DIRECTED BY Mabrouk El Mechri

STARS Jean-Claude Van Damme, Francois Damiens

Jean-Claude Van Damme, Dolph Lundgren, Steven Seagal, Chuck Norris -- as these monosyllabic action stars of the 1980s and 1990s continued to appear in shoddy vehicles that grew progressively more difficult to endure (and let's face it, the career highpoints, such as Norris' Code of Silence or Seagal's Under Siege, weren't exactly Indiana Jones-caliber to begin with), film reviewers were eventually able to bask in the knowledge that their continuing exploits would be kept out of sight by heading straight to DVD, thus sparing us the misery of having to ever sit through one of their theatrical features again. Yet like an unexpected kick to the head comes JCVD, which not only finds Van Damme headlining a movie that has not only obtained theatrical release stateside but is also being promoted as, uh, an art-house film?

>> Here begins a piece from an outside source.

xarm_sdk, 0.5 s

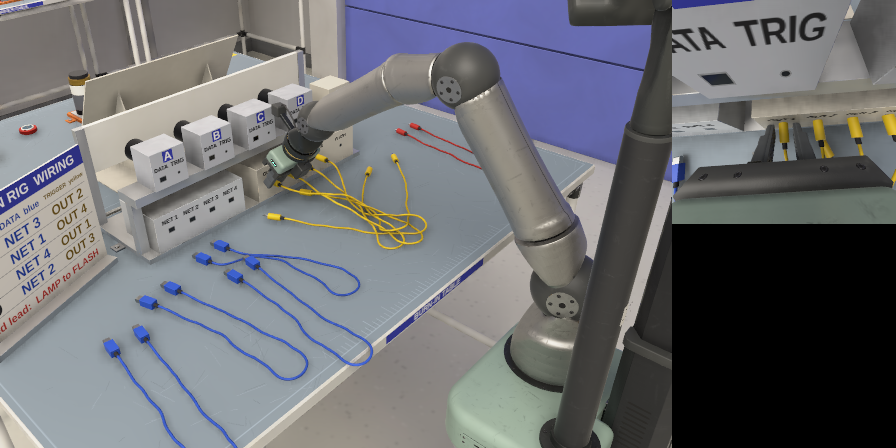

Indeed, JCVD has more in common with vintage Woody Allen or contemporary Charlie Kaufman than with Universal Soldier or Street Fighter, as the "Muscles from Brussels" plays himself as a wary Hollywood has-been ravaged by two decades of hard living. While in his Belgium homeland, he stops at a bank and finds himself embroiled in the middle of a robbery during which the three crooks have taken hostages. A mishap leads the outside world to believe that it's Van Damme himself who's robbing the bank, and as the police try to figure out how to best handle the situation (which grows more complicated with the presence of a starstruck crowd, the swarming media and the star's disbelieving parents), Jean-Claude does his best to protect the other hostages while simultaneously hoping to get the upper hand on the criminals. It all makes for a razor-sharp satire on the price of celebrity, and whether or not Van Damme's lengthy monologue is sincere, it's an impressive bit of emoting from a movie star who has always let his feet do his acting for him.